Recommended upgrades, if you can find a good deal on parts (no use sinking a ton of money into a bike that isn’t worth much) would be to the tires, wheels and fork lockout. The stock remote lockout on the Rockshox Recon fork was nice while it lasted, but stopped working after about thousand miles. My mechanics were unable to repair it, so I just took it off and pumped up the fork firm for increased pedaling efficiency.

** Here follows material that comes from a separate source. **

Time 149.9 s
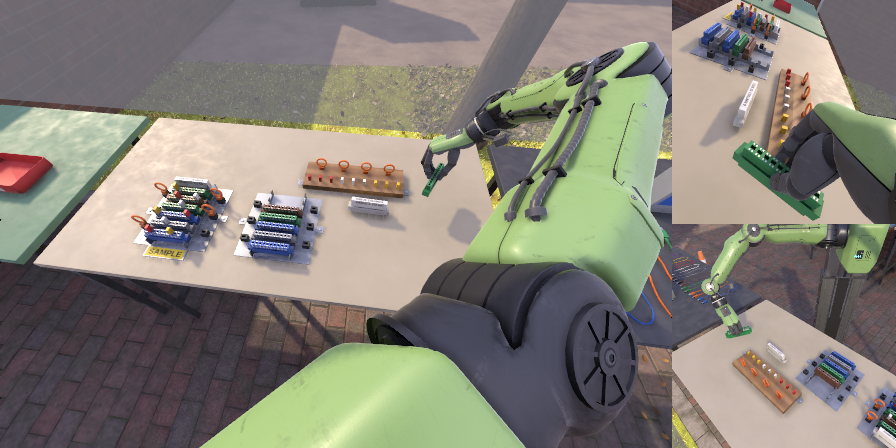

I’m afraid the Specialized Stout wheels and hubs don’t quite live up to the name. They are a nice compromise between lightweight, affordability and strength – but they are not bomb proof. Early on, I came around a corner and had to ride over a sharp rock because a guy was resting with his legs outstretched into the middle of the trail. It pinch flatted and put a nice dent in the rim. My mechanic was able to bend it back into tubeless functionality, but after bike packing the Colorado Trail, the rear hub came loose internally and started rattling. Specialized was kind enough to send me a new wheel assembly under warranty complete with hub, tire, tube, rotor and cassette (hurray for spare parts!), but the replacement wheel had a 9-speed cassette for a 10-speed bike and was bored for a Schrader valve (boo).

Despite the wheel setbacks, my Crave is currently set up for tubeless and is rolling as fast as ever. I’m currently experimenting with a 2.3 inch Specialized Slaughter tire in the back, and a 2.3 Specialized Butcher in the front (review to come) – in the hopes that a wider tire will better protect the rim. I’m also on the lookout for a set of used or take-off 29 inch race wheels. Lastly, I’m looking into upgrading to a 1×11 drivetrain.

I have also had to replace the chain, cassette, cables and brake pads, but I would definitely attribute that to normal wear and tear. Also had an issue where the headset started coming loose, and a mechanic had to install another spacer (worked fine ever since). The right crank occasionally has to be re-tightened. I like to think it just can’t handle the raw power of my pedal stroke.

I’ve ridden this bike hard, and used it in ways that were probably never intended by the designer. But like a scrappy underdog, it keeps fighting the trail and never letting me down. I’d recommend it for anyone on a tight budget that rides smoother terrain and wants to up their cross-country riding game to the next level.